Reputation: 842
I'm trying to make a make file for a static page generator, and I'm using jinja
and pandoc
so far, and the idea is to have a file structure as such
.
|-content
|-public
|-templates
|-Makefile
VPATH=public
TARGETS=$(find content -regex ".*(htm|md)" | sed -e "s/md$/htm/g;s/^content/public/g")
all: $(TARGETS)
@echo fullbuild
public/%: content/%
content/%.md:
# Pandoc script
pandoc -i $@ -o ${${@:.md=.htm}:content=public}
content/%.htm:
# Jinja Script
The problem I'm having (At least I think that's it) is that according to me the syntax is
# For a final result
target: dependency
commands
# A rule for dependency
dependency:
commands
My dependencies are in the content
dir and my targets are in the public
dir that may or may not exist yet, and almost all the files I generate will be htm
files, and in that case if the target is public/some/route/to/file.htm
the dependency will be any of this two content/some/route/to/file.(htm|md)
.
I can easily generate by walking the content dir, and changing extensions.
How should I write the rules properly, so
- Make knows where to "watch" for changes every time I do a make
, because right now it points that every file is up to date
- How do I indicate properly the dependency of a file to it's content file.
Upvotes: 0
Views: 99
Reputation: 100836
This rule:
public/%: content/%
does nothing because pattern rules without recipes delete existing pattern rules, they don't define new pattern rules.

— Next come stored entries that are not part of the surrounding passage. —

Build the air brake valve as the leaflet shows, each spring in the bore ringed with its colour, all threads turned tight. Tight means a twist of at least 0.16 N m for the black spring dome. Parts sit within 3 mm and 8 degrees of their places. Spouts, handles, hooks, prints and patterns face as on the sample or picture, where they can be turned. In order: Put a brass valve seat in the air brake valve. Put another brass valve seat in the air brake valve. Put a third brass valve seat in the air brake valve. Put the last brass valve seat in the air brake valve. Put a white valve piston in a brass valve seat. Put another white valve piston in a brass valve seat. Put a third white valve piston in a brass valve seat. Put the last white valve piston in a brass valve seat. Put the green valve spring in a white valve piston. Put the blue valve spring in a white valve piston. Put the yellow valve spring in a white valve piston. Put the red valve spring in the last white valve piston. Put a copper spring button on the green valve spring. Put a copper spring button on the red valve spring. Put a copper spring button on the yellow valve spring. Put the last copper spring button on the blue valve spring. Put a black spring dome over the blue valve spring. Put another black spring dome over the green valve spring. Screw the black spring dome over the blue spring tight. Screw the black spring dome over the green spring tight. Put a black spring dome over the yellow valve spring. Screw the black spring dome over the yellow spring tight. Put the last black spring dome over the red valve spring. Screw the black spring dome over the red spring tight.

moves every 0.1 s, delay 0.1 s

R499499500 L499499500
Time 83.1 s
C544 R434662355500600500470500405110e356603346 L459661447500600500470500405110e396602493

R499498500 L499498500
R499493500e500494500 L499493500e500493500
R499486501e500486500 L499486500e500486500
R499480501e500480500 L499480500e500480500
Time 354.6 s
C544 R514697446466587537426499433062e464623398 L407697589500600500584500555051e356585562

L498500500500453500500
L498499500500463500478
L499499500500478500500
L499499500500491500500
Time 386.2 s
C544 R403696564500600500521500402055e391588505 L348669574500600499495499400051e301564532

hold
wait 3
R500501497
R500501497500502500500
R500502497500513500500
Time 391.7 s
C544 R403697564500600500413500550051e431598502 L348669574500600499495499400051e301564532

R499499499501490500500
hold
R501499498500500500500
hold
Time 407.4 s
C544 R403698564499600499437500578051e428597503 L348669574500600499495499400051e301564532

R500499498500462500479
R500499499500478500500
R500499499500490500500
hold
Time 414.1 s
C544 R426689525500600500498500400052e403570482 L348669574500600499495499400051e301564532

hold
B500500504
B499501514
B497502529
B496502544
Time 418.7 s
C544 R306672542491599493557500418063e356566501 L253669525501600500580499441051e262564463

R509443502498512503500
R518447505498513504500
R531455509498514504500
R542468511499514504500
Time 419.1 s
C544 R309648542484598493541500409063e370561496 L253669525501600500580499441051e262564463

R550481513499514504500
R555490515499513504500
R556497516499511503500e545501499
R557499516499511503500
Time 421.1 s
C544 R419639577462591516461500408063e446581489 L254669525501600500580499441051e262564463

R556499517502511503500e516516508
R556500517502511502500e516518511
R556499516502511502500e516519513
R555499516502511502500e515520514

It's very simple, you should write two rules like this:
public/%.htm: content/%.md:
# Pandoc script
pandoc -i $< -o $@
public/%.htm: content/%.htm
# Jinja Script
Here's a hint: whenever you're writing a makefile recipe and you discover that you need to create a target which is different than exactly $@
, unmodified, immediately stop what you're doing and back up: you've taken a wrong turn.